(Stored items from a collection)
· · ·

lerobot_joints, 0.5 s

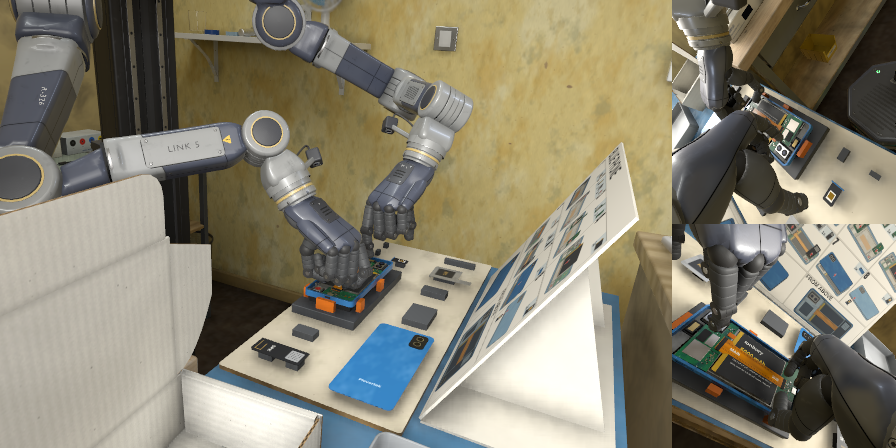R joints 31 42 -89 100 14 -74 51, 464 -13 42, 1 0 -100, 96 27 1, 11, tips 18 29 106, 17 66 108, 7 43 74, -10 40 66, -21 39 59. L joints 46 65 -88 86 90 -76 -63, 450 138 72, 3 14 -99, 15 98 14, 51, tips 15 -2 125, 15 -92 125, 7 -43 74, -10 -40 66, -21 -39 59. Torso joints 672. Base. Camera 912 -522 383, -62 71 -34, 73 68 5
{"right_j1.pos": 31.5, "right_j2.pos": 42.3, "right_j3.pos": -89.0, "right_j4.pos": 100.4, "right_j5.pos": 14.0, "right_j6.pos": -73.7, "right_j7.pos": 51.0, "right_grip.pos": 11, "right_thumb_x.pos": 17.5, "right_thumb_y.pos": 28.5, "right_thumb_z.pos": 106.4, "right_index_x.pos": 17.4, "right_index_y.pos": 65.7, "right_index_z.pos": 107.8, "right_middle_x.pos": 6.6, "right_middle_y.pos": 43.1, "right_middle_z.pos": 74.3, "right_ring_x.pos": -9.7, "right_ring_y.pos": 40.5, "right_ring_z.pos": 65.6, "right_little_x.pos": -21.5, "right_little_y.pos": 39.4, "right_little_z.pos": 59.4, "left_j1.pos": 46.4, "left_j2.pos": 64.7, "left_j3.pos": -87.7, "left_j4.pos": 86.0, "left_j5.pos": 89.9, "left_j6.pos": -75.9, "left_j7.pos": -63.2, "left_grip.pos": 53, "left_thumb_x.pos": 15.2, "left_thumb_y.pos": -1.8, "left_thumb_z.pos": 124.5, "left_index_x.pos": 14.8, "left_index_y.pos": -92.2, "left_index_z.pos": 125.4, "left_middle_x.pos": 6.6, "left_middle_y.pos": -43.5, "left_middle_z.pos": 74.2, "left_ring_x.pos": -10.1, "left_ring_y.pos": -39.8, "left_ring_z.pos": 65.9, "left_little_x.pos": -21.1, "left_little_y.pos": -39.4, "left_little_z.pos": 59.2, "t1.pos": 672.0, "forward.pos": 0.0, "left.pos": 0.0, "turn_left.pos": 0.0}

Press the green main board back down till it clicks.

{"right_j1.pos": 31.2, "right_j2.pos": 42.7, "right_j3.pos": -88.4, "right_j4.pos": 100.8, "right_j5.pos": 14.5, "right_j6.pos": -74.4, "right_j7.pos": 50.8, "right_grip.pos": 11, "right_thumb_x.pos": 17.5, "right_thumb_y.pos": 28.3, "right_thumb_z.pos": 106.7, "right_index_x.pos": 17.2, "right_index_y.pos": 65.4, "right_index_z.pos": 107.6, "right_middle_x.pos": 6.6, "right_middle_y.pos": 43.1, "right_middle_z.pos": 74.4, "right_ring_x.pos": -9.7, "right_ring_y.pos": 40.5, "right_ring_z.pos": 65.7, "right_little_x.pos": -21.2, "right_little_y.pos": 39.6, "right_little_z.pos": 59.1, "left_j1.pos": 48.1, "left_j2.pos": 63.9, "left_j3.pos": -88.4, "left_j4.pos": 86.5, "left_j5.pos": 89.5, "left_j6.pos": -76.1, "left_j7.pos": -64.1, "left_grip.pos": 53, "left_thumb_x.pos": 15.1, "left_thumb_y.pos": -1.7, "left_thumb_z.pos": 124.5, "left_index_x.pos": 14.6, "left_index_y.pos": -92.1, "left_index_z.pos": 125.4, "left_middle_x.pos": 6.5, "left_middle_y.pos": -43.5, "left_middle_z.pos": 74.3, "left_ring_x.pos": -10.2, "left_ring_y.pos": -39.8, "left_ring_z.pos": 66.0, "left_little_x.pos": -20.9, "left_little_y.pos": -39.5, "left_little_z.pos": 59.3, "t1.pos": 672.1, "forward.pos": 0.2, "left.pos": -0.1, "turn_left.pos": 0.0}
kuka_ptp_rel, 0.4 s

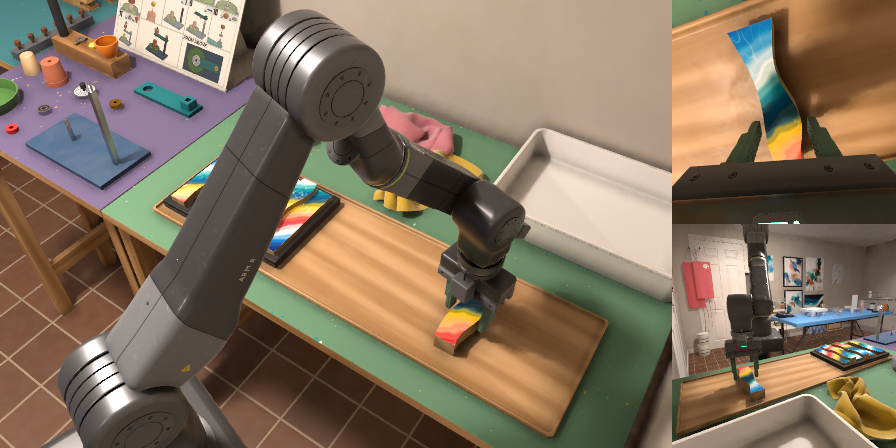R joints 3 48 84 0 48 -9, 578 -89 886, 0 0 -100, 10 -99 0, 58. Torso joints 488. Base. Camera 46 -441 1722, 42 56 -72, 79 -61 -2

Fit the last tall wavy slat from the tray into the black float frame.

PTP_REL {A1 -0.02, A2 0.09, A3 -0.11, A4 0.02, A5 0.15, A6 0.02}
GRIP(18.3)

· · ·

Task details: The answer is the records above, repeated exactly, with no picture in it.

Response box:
lerobot_joints, 0.5 s

R joints 31 42 -89 100 14 -74 51, 464 -13 42, 1 0 -100, 96 27 1, 11, tips 18 29 106, 17 66 108, 7 43 74, -10 40 66, -21 39 59. L joints 46 65 -88 86 90 -76 -63, 450 138 72, 3 14 -99, 15 98 14, 51, tips 15 -2 125, 15 -92 125, 7 -43 74, -10 -40 66, -21 -39 59. Torso joints 672. Base. Camera 912 -522 383, -62 71 -34, 73 68 5
{"right_j1.pos": 31.5, "right_j2.pos": 42.3, "right_j3.pos": -89.0, "right_j4.pos": 100.4, "right_j5.pos": 14.0, "right_j6.pos": -73.7, "right_j7.pos": 51.0, "right_grip.pos": 11, "right_thumb_x.pos": 17.5, "right_thumb_y.pos": 28.5, "right_thumb_z.pos": 106.4, "right_index_x.pos": 17.4, "right_index_y.pos": 65.7, "right_index_z.pos": 107.8, "right_middle_x.pos": 6.6, "right_middle_y.pos": 43.1, "right_middle_z.pos": 74.3, "right_ring_x.pos": -9.7, "right_ring_y.pos": 40.5, "right_ring_z.pos": 65.6, "right_little_x.pos": -21.5, "right_little_y.pos": 39.4, "right_little_z.pos": 59.4, "left_j1.pos": 46.4, "left_j2.pos": 64.7, "left_j3.pos": -87.7, "left_j4.pos": 86.0, "left_j5.pos": 89.9, "left_j6.pos": -75.9, "left_j7.pos": -63.2, "left_grip.pos": 53, "left_thumb_x.pos": 15.2, "left_thumb_y.pos": -1.8, "left_thumb_z.pos": 124.5, "left_index_x.pos": 14.8, "left_index_y.pos": -92.2, "left_index_z.pos": 125.4, "left_middle_x.pos": 6.6, "left_middle_y.pos": -43.5, "left_middle_z.pos": 74.2, "left_ring_x.pos": -10.1, "left_ring_y.pos": -39.8, "left_ring_z.pos": 65.9, "left_little_x.pos": -21.1, "left_little_y.pos": -39.4, "left_little_z.pos": 59.2, "t1.pos": 672.0, "forward.pos": 0.0, "left.pos": 0.0, "turn_left.pos": 0.0}

Press the green main board back down till it clicks.

{"right_j1.pos": 31.2, "right_j2.pos": 42.7, "right_j3.pos": -88.4, "right_j4.pos": 100.8, "right_j5.pos": 14.5, "right_j6.pos": -74.4, "right_j7.pos": 50.8, "right_grip.pos": 11, "right_thumb_x.pos": 17.5, "right_thumb_y.pos": 28.3, "right_thumb_z.pos": 106.7, "right_index_x.pos": 17.2, "right_index_y.pos": 65.4, "right_index_z.pos": 107.6, "right_middle_x.pos": 6.6, "right_middle_y.pos": 43.1, "right_middle_z.pos": 74.4, "right_ring_x.pos": -9.7, "right_ring_y.pos": 40.5, "right_ring_z.pos": 65.7, "right_little_x.pos": -21.2, "right_little_y.pos": 39.6, "right_little_z.pos": 59.1, "left_j1.pos": 48.1, "left_j2.pos": 63.9, "left_j3.pos": -88.4, "left_j4.pos": 86.5, "left_j5.pos": 89.5, "left_j6.pos": -76.1, "left_j7.pos": -64.1, "left_grip.pos": 53, "left_thumb_x.pos": 15.1, "left_thumb_y.pos": -1.7, "left_thumb_z.pos": 124.5, "left_index_x.pos": 14.6, "left_index_y.pos": -92.1, "left_index_z.pos": 125.4, "left_middle_x.pos": 6.5, "left_middle_y.pos": -43.5, "left_middle_z.pos": 74.3, "left_ring_x.pos": -10.2, "left_ring_y.pos": -39.8, "left_ring_z.pos": 66.0, "left_little_x.pos": -20.9, "left_little_y.pos": -39.5, "left_little_z.pos": 59.3, "t1.pos": 672.1, "forward.pos": 0.2, "left.pos": -0.1, "turn_left.pos": 0.0}
kuka_ptp_rel, 0.4 s

R joints 3 48 84 0 48 -9, 578 -89 886, 0 0 -100, 10 -99 0, 58. Torso joints 488. Base. Camera 46 -441 1722, 42 56 -72, 79 -61 -2

Fit the last tall wavy slat from the tray into the black float frame.

PTP_REL {A1 -0.02, A2 0.09, A3 -0.11, A4 0.02, A5 0.15, A6 0.02}
GRIP(18.3)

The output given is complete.